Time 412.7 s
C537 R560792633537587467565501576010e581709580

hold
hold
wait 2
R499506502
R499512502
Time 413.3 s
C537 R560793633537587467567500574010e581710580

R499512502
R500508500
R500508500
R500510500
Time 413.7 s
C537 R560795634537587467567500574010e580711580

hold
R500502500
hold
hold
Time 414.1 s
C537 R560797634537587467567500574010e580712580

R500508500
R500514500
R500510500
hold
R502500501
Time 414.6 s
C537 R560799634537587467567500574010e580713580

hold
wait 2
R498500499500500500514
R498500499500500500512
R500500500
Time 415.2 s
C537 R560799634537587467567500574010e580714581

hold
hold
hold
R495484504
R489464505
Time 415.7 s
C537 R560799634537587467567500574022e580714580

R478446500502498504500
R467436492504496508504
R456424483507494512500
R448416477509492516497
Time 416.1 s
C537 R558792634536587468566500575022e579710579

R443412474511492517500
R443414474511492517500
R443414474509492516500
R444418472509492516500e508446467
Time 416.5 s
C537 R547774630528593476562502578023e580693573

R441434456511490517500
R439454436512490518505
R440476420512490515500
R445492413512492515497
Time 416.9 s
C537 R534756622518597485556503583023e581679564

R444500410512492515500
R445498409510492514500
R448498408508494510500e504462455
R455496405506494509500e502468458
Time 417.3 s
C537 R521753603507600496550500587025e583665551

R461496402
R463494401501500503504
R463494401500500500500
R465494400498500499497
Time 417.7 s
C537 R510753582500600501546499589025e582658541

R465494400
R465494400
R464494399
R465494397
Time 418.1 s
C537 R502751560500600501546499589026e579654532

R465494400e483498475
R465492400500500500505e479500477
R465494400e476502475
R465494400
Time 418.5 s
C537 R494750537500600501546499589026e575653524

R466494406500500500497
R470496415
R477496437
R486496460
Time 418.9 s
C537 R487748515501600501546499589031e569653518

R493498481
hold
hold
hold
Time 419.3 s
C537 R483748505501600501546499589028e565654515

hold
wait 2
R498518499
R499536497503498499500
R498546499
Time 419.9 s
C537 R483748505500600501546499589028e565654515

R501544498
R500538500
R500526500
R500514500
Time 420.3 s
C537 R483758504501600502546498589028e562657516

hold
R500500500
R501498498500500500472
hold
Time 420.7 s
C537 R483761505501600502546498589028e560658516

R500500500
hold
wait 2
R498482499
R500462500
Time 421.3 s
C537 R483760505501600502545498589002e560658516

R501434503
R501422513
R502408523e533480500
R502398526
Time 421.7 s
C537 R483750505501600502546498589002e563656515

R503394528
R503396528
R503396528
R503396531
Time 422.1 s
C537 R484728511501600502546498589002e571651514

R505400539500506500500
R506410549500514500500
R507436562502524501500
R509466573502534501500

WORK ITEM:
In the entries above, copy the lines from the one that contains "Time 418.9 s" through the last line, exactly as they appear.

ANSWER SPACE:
Time 418.9 s
C537 R487748515501600501546499589031e569653518

R493498481
hold
hold
hold
Time 419.3 s
C537 R483748505501600501546499589028e565654515

hold
wait 2
R498518499
R499536497503498499500
R498546499
Time 419.9 s
C537 R483748505500600501546499589028e565654515

R501544498
R500538500
R500526500
R500514500
Time 420.3 s
C537 R483758504501600502546498589028e562657516

hold
R500500500
R501498498500500500472
hold
Time 420.7 s
C537 R483761505501600502546498589028e560658516

R500500500
hold
wait 2
R498482499
R500462500
Time 421.3 s
C537 R483760505501600502545498589002e560658516

R501434503
R501422513
R502408523e533480500
R502398526
Time 421.7 s
C537 R483750505501600502546498589002e563656515

R503394528
R503396528
R503396528
R503396531
Time 422.1 s
C537 R484728511501600502546498589002e571651514

R505400539500506500500
R506410549500514500500
R507436562502524501500
R509466573502534501500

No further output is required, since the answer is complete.